Олаф зашипел от боли, по его лицу струилась кровь. Оно и без того успело пострадать вчерашним утром, а теперь я добавил ещё. Мы сошлись в клинче, и я без труда мог бы насадить его на перо, но вместо этого ещё дважды ударил в лицо. Олаф пошатнулся, и я без труда опрокинул его наземь простой подножкой.

Я вывернул топор из его рук. Для этого пришлось немного резануть его по пальцам, но я справился. Олаф смотрел на меня со страхом и ненавистью, ожидая, что я прикончу его здесь и сейчас. Я вскинул топор над головой, удовлетворённо глядя, как вспыхнул ужас в его глазах, но вместо того, чтобы нанести последний удар, я вонзил топор в землю рядом с его головой.

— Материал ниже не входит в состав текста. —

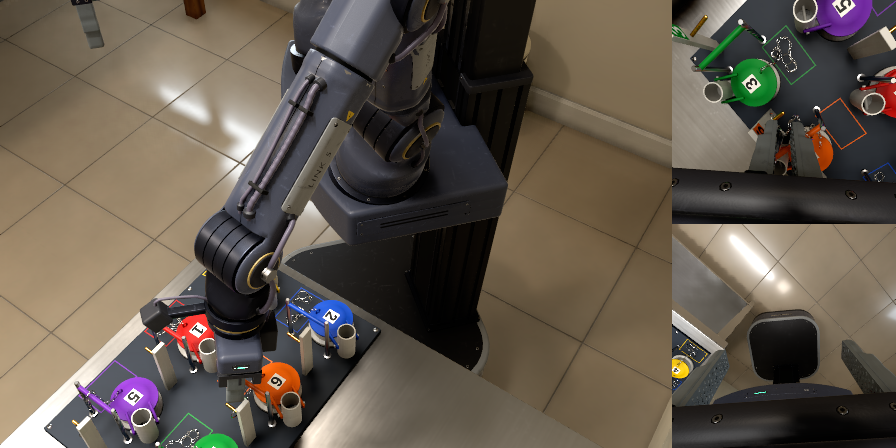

— Ты просто дурак, Олаф, — произнёс я. — Я не хочу тебя убивать. Но если придётся, я это сделаю, не сомневайся.

Он издал какой-то странный всхлип, резко втягивая воздух сквозь сжатые зубы, а все остальные норманны наконец выдохнули, заворожённо глядя на меня. Нас никто не поддерживал ни звуком, ни криком, все просто молча наблюдали за дракой, гадая, чем всё кончится. И они явно не ожидали моей победы. Я и сам в какой-то момент не ожидал.

Я подошёл к своему месту, подобрал топор, сунул за пояс, разрезал путы Кеолвульфа, дал ему хлеба и воды, позавтракал сам. В общем, вёл себя, как ни в чём не бывало, хотя сердце всё ещё бешено стучало, барабанным боем отдаваясь в ушах.

Ко мне подошёл Лейф, сел рядом, покосился на брата, который молча перевязывал раны в стороне от всех.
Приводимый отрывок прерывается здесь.